In this guest post, Jake Northrup, founder of Experience Your Wealth, LLC, discusses 7 lessons he learned in years 3–5 of building his RIA and the changes he subsequently made to his service model, client base, and daily schedule, offering guidance to firm owners who may need to navigate some of the same challenges that come with scaling their advisory business.
When an advisor opens a firm, they might have little to no revenue but a good deal of time to manage their practice. Which means that when their first clients come on board, they might be tempted to overservice them to demonstrate the value that they can provide. Nevertheless, as a client base grows, maintaining such a level of service can take up more time that the advisor may have available, particularly given the added responsibilities of running their growing business. In Jake's case, after deciding that he was overservicing clients during the earlier years of his practice, he started scheduling fewer standard meetings and limited the number of after-meeting action items, freeing up his time and mental bandwidth for other activities to grow and run his firm.

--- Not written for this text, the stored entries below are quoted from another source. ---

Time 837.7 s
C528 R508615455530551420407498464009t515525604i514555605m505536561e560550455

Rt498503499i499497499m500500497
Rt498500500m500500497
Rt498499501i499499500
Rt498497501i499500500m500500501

In addition, he also found that he preferred working with certain types of planning clients over others, leading him to refine his niche and ideal client persona over time. While Jake had originally worked with equity compensation clients, current or aspiring business owners, and young professionals with student loans of $100,000 or more, he realized that he didn't care as much for student loan planning, which led him to make the difficult decision to transition 20% of his client base who primarily needed student loan planning.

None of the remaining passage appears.